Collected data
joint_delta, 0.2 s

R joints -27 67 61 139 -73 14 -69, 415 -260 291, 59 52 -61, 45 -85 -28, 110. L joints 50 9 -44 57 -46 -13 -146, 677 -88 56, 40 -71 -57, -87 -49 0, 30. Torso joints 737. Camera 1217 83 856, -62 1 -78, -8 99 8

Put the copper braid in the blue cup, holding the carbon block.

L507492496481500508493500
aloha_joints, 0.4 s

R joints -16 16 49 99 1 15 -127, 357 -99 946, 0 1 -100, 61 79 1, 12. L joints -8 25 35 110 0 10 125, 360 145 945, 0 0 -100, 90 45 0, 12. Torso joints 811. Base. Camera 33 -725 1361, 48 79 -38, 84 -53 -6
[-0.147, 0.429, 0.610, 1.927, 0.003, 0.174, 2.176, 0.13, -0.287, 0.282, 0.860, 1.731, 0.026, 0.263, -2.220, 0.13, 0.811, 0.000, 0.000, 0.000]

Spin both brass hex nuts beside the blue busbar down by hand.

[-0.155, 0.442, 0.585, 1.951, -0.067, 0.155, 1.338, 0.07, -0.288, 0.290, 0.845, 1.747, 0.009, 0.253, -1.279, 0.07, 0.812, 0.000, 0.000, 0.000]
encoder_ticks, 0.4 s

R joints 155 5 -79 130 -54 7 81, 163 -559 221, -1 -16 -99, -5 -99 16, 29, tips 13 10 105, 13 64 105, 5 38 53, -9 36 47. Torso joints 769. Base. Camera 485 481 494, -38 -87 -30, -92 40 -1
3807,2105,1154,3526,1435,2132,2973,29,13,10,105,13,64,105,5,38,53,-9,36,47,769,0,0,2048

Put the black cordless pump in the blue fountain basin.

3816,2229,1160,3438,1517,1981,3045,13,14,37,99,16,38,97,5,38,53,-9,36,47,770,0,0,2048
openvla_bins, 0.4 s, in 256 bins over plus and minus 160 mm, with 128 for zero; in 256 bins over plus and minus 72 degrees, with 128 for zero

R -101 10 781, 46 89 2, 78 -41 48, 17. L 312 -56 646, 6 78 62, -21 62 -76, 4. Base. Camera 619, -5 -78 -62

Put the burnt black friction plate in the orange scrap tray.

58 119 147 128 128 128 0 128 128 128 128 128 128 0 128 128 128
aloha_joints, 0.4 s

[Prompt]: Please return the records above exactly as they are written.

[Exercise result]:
joint_delta, 0.2 s

R joints -27 67 61 139 -73 14 -69, 415 -260 291, 59 52 -61, 45 -85 -28, 110. L joints 50 9 -44 57 -46 -13 -146, 677 -88 56, 40 -71 -57, -87 -49 0, 30. Torso joints 737. Camera 1217 83 856, -62 1 -78, -8 99 8

Put the copper braid in the blue cup, holding the carbon block.

L507492496481500508493500
aloha_joints, 0.4 s

R joints -16 16 49 99 1 15 -127, 357 -99 946, 0 1 -100, 61 79 1, 12. L joints -8 25 35 110 0 10 125, 360 145 945, 0 0 -100, 90 45 0, 12. Torso joints 811. Base. Camera 33 -725 1361, 48 79 -38, 84 -53 -6
[-0.147, 0.429, 0.610, 1.927, 0.003, 0.174, 2.176, 0.13, -0.287, 0.282, 0.860, 1.731, 0.026, 0.263, -2.220, 0.13, 0.811, 0.000, 0.000, 0.000]

Spin both brass hex nuts beside the blue busbar down by hand.

[-0.155, 0.442, 0.585, 1.951, -0.067, 0.155, 1.338, 0.07, -0.288, 0.290, 0.845, 1.747, 0.009, 0.253, -1.279, 0.07, 0.812, 0.000, 0.000, 0.000]
encoder_ticks, 0.4 s

R joints 155 5 -79 130 -54 7 81, 163 -559 221, -1 -16 -99, -5 -99 16, 29, tips 13 10 105, 13 64 105, 5 38 53, -9 36 47. Torso joints 769. Base. Camera 485 481 494, -38 -87 -30, -92 40 -1
3807,2105,1154,3526,1435,2132,2973,29,13,10,105,13,64,105,5,38,53,-9,36,47,769,0,0,2048

Put the black cordless pump in the blue fountain basin.

3816,2229,1160,3438,1517,1981,3045,13,14,37,99,16,38,97,5,38,53,-9,36,47,770,0,0,2048
openvla_bins, 0.4 s, in 256 bins over plus and minus 160 mm, with 128 for zero; in 256 bins over plus and minus 72 degrees, with 128 for zero

R -101 10 781, 46 89 2, 78 -41 48, 17. L 312 -56 646, 6 78 62, -21 62 -76, 4. Base. Camera 619, -5 -78 -62

Put the burnt black friction plate in the orange scrap tray.

58 119 147 128 128 128 0 128 128 128 128 128 128 0 128 128 128
aloha_joints, 0.4 s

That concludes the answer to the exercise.